En El pensamiento del poema se desliza, finalmente, que el poema no significa. En ese sentido, las reservas de Montalbetti con la prosa narrativa es que, bueno, significa. La pieza teatral Qué dónde (1983), de Samuel Beckett, termina así: “El tiempo pasa. / Eso es todo. / Signifique quien pueda. / Apago”. La literatura que importa, me parece, cumple, sin importar si está escrita en verso o en prosa, con ese “signifique quien pueda”. Es una especie de suspensión, un dejar abierto el signo, oscilando entre la vista y la ceguera, entre el paisaje que asoma por la ventanilla y el cuarto oscuro del lenguaje. En ese ensayo Montalbetti ya no desdeña la novela como mero entretenimiento, si no que encuentra algunos casos en los que opera como puesta en práctica de la poesía. (“Cuatro textos centrales de la prosa castellana”: El Quijote, Cien años de soledad, “El Aleph”, Pedro Páramo. Difiero en uno de los casos.) Tras repasar la métrica en los inicios emblemáticos de esos relatos y mostrar cómo tienden a 8 y 11 sílabas, se lee lo siguiente: “Eso que llamamos ‘el espíritu de la lengua’ no es sino la expresión del borde del lenguaje, delimitado y definido por la escansión del poema, que es luego aplicado a la prosa”. La poesía vendría a ser el lugar donde se produce una especie de materia prima del idioma, a la que se da uso en labores como, por ejemplo, la escritura de ficciones. Creo, sin embargo, que hay bastantes casos de novelas que hacen borde, y que, como algunos poemas, pueden entenderse como una “reducción formal del lenguaje”, según el término que propone el propio Montalbetti.
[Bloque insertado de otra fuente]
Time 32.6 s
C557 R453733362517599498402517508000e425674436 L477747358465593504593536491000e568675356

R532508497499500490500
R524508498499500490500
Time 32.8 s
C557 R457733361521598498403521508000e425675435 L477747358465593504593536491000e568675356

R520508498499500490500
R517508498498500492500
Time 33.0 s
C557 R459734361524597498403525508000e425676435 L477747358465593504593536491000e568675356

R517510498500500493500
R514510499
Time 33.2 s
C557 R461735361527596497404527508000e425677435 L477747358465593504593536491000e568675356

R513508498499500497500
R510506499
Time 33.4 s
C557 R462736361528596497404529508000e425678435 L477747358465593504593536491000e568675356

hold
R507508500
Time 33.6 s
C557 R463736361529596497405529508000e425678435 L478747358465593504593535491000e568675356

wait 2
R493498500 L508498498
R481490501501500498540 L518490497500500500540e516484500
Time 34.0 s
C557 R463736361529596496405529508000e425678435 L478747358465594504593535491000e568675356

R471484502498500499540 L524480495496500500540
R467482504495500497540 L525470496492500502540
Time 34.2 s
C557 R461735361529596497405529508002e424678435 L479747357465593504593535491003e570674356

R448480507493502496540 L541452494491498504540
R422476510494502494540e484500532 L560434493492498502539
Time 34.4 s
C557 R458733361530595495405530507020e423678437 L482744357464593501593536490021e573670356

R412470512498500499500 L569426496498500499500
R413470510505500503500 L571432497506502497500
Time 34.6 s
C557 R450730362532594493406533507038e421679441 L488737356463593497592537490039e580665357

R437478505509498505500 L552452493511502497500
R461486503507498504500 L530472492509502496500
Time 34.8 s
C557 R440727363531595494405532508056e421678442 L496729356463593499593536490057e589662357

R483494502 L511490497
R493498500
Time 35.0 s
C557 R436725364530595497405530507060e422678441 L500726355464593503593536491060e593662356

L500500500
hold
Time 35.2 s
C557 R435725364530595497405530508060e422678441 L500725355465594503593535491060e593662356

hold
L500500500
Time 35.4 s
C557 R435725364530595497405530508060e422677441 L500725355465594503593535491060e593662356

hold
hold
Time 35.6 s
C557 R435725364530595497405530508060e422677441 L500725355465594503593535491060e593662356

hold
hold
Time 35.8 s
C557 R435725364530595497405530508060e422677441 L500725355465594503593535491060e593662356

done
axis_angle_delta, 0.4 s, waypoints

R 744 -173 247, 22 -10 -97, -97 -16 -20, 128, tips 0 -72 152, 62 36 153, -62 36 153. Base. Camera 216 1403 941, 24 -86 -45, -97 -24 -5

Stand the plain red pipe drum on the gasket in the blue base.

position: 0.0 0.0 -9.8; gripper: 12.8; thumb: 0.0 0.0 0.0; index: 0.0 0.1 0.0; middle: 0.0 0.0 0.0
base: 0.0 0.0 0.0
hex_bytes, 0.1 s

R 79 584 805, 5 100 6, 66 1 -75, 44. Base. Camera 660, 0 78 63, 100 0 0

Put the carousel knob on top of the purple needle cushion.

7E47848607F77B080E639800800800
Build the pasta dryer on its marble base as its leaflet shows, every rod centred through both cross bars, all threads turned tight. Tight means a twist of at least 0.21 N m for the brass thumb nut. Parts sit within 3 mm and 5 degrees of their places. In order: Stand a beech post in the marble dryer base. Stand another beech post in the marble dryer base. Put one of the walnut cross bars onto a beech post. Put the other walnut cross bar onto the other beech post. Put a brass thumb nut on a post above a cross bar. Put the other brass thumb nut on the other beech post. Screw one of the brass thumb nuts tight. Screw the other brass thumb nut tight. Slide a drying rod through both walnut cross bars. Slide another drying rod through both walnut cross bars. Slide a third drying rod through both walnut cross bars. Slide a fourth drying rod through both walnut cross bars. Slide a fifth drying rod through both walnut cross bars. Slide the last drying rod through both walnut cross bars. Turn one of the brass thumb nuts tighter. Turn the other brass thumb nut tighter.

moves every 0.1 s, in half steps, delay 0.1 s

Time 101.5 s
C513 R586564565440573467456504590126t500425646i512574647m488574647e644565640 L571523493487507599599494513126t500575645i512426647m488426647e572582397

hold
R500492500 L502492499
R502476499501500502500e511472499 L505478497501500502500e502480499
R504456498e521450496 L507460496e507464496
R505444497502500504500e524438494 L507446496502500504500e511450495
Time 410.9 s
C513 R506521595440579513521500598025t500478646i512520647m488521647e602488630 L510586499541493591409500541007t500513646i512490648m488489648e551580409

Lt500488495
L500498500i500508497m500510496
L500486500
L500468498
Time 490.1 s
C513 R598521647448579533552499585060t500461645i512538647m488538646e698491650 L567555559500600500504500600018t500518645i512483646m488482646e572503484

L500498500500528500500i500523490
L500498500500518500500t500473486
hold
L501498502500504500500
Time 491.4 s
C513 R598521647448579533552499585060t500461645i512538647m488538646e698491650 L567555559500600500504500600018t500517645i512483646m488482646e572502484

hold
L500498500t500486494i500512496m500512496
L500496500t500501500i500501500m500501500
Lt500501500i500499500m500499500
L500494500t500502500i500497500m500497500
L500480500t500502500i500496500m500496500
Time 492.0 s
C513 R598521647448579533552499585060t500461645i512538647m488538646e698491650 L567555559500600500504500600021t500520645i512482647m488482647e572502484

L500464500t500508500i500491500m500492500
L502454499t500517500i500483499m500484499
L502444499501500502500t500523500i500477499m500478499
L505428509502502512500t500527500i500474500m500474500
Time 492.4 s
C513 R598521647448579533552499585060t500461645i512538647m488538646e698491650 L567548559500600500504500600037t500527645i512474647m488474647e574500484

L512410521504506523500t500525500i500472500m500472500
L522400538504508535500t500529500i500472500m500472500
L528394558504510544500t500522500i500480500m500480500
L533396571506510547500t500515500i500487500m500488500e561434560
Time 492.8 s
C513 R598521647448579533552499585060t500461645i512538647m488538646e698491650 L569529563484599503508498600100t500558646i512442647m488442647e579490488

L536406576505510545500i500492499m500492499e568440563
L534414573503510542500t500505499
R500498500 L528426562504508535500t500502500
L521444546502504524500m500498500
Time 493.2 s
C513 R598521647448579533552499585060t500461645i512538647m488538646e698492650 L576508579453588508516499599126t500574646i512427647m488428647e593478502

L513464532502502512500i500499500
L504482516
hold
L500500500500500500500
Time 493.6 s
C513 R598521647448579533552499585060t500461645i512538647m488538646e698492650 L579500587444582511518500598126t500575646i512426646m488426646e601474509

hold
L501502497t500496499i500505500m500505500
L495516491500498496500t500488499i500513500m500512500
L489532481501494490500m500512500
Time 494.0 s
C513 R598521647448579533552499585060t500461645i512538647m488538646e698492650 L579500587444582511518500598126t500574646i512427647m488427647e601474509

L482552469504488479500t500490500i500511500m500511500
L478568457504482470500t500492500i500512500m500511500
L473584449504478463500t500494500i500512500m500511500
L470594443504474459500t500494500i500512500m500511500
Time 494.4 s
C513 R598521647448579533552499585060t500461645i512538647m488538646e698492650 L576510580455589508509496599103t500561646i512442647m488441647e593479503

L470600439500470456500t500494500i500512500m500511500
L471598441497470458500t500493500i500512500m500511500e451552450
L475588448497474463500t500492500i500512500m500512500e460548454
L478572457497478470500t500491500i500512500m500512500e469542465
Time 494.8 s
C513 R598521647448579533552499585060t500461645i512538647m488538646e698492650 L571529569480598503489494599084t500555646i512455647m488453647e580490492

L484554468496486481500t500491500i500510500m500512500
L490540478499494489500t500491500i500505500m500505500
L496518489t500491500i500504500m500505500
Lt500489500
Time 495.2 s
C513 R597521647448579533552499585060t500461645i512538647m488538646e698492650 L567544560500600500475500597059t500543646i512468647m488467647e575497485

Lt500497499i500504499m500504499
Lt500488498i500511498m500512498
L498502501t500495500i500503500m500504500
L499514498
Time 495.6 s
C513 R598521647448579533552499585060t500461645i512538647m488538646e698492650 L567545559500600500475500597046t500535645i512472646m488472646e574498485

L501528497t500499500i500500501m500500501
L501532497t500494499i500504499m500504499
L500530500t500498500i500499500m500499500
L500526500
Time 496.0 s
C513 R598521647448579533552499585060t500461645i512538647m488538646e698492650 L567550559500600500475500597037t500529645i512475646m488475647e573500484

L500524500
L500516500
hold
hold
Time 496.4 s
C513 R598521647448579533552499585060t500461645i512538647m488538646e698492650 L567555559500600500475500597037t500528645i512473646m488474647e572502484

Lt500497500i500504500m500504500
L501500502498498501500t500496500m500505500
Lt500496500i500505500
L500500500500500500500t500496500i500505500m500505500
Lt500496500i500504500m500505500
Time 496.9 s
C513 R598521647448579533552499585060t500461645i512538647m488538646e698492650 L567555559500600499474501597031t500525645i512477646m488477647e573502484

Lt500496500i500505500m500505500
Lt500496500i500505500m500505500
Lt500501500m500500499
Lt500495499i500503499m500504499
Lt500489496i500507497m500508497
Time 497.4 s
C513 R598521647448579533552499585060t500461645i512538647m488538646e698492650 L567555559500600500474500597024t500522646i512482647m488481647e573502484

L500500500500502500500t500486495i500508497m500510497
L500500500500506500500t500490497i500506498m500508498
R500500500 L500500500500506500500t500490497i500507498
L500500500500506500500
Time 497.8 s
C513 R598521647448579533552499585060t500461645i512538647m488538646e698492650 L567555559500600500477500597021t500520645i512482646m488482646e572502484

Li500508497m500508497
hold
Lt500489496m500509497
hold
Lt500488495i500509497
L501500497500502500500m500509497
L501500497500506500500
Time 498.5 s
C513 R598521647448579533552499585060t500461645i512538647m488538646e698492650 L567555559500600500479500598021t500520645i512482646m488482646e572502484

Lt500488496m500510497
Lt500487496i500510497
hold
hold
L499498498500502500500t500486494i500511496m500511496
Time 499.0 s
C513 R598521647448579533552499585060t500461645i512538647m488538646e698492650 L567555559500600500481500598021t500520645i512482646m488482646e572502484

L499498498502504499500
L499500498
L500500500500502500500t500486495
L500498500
Por lo demás, el planteamiento del poeta y lingüista peruano es válido en lo general. El poema se mantiene en el borde del lenguaje porque, entre otras cosas, en ese borde no hay mercado. La novela, en cambio, es desde hace tiempo un producto mercantil, que ocasionalmente se parece al arte. ¿Será por eso que, cuando leemos a un prosista de veras potente usamos adjetivos como poético? ¿Será que los grandes textos narrativos son aquellos tentados constantemente por el borde de lo indecible, por el afuera del lenguaje, por el ritmo y la escansión más propios del verso? Signifique quien pueda.